1992 had been very quiet in the world of the Pet Shop Boys.   1993 started very quietly.  It took until the month of June before they popped their heads up above the parapet again.  The wait was worth it.


1 June 1993.  The first new material since the release of the Discography collection back in November 1991.   It was the longest they had been out of the spotlight since West End Girls had propelled them to superstardom. 

Can You Forgive Her? proved to be a tremendous return to form.  There is absolutely no messing around with this one.  The first note is bombastic, and it never really relents.   It’s the sort of tune that lends itself to a full orchestra, but somehow Chris Lowe manages, thanks to his keyboard wizardry and arrangement skills, to do it all by himself.  At just short of the forty-second mark, Neil Tennant joins in as the narrator of what turns out to be a desperately sad tale.
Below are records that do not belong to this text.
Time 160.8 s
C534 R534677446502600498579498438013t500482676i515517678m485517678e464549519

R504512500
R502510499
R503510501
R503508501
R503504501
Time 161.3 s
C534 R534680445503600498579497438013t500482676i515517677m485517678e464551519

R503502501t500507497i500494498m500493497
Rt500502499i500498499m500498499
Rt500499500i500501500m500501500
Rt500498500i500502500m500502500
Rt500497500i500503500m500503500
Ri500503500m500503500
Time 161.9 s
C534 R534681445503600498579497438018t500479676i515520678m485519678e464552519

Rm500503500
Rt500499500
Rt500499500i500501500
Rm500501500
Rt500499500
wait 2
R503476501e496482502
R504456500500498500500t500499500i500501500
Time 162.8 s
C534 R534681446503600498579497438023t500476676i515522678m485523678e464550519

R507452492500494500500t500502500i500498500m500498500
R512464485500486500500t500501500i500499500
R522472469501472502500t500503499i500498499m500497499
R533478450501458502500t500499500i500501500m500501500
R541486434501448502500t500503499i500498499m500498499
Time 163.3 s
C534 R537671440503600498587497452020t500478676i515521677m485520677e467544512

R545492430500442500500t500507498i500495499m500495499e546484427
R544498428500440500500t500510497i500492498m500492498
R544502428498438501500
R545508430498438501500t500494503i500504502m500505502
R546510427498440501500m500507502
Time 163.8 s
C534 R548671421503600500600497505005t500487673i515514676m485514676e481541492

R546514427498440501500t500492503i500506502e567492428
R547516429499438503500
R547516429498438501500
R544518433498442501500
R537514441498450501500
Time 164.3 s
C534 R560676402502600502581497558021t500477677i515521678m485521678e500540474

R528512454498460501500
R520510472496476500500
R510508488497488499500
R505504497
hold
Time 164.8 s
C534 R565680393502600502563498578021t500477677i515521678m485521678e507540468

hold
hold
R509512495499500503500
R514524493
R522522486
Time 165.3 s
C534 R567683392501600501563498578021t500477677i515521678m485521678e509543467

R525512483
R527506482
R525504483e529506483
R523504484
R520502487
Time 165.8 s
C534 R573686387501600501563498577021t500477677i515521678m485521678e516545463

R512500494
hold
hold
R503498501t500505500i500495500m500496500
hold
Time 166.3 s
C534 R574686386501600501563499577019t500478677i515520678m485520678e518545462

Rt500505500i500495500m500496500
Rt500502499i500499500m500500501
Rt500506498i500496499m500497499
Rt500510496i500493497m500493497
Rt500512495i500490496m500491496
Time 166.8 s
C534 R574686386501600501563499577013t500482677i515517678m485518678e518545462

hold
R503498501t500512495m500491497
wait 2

A man can’t sleep because he’s angry/upset that his girlfriend/wife has made a fool of him in public.  His mind then turns to the other humiliations he’s experienced at her hands, including the taunts about his sexual inadequacy.  Finally, the reasons behind it all are revealed, in that the man is, and has been since his school days, gay but is unwilling to face up to the fact.  His wife/girlfriend clearly knows the truth and piles on the misery by saying she will cheat on him and his mind turns to revenge…..except that he’s clearly too weak/cowardly to actually do anything.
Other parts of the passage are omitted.